From 0f5f7d7bf6e6bda4dffe7b42812a16ada6ea9816 Mon Sep 17 00:00:00 2001
From: David Ahern <dsahern@gmail.com>
Date: Fri, 5 Apr 2019 16:30:29 -0700
Subject: ipv4: Add support to rtable for ipv6 gateway

Add support for an IPv6 gateway to rtable. Since a gateway is either
IPv4 or IPv6, make it a union with rt_gw4 where rt_gw_family decides
which address is in use.

When dumping the route data, encode an ipv6 nexthop using RTA_VIA.

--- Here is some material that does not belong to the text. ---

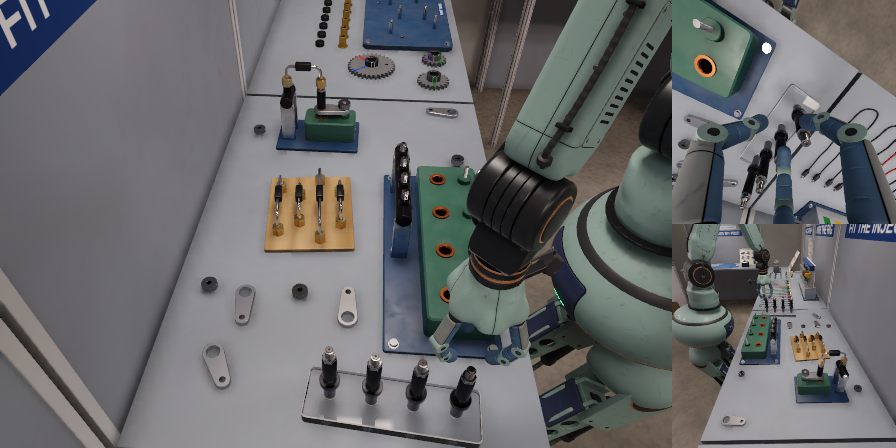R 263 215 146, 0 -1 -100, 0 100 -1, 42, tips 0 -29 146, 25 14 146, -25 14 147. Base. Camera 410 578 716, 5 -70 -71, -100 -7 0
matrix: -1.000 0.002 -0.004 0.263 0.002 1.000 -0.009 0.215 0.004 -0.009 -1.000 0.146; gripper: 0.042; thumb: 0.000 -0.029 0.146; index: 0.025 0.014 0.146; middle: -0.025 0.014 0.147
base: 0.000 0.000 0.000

Signed-off-by: David Ahern <dsahern@gmail.com>
Reviewed-by: Ido Schimmel <idosch@mellanox.com>
Signed-off-by: David S. Miller <davem@davemloft.net>
---
 include/net/route.h | 5 ++++-
 1 file changed, 4 insertions(+), 1 deletion(-)

(limited to 'include/net')

diff --git a/include/net/route.h b/include/net/route.h
index 96912b099c08..5d28a2509b58 100644
--- a/include/net/route.h
+++ b/include/net/route.h
@@ -60,7 +60,10 @@ struct rtable {
 	int			rt_iif;
 
 	/* Info on neighbour */
-	__be32			rt_gw4;
+	union {
+		__be32		rt_gw4;
+		struct in6_addr	rt_gw6;
+	};
 
 	/* Miscellaneous cached information */
 	u32			rt_mtu_locked:1,
-- 
cgit v1.2.3


From a4ea5d43c807be28545625c1e0641905022fa0d1 Mon Sep 17 00:00:00 2001
From: David Ahern <dsahern@gmail.com>
Date: Fri, 5 Apr 2019 16:30:30 -0700
Subject: ipv4: Add support to fib_config for IPv6 gateway

Add support for an IPv6 gateway to fib_config. Since a gateway is either
IPv4 or IPv6, make it a union with fc_gw4 where fc_gw_family decides
which address is in use. Update current checks on family and gw4 to
handle ipv6 as well.

Signed-off-by: David Ahern <dsahern@gmail.com>
Reviewed-by: Ido Schimmel <idosch@mellanox.com>
Signed-off-by: David S. Miller <davem@davemloft.net>
---
 include/net/ip_fib.h | 5 ++++-
 1 file changed, 4 insertions(+), 1 deletion(-)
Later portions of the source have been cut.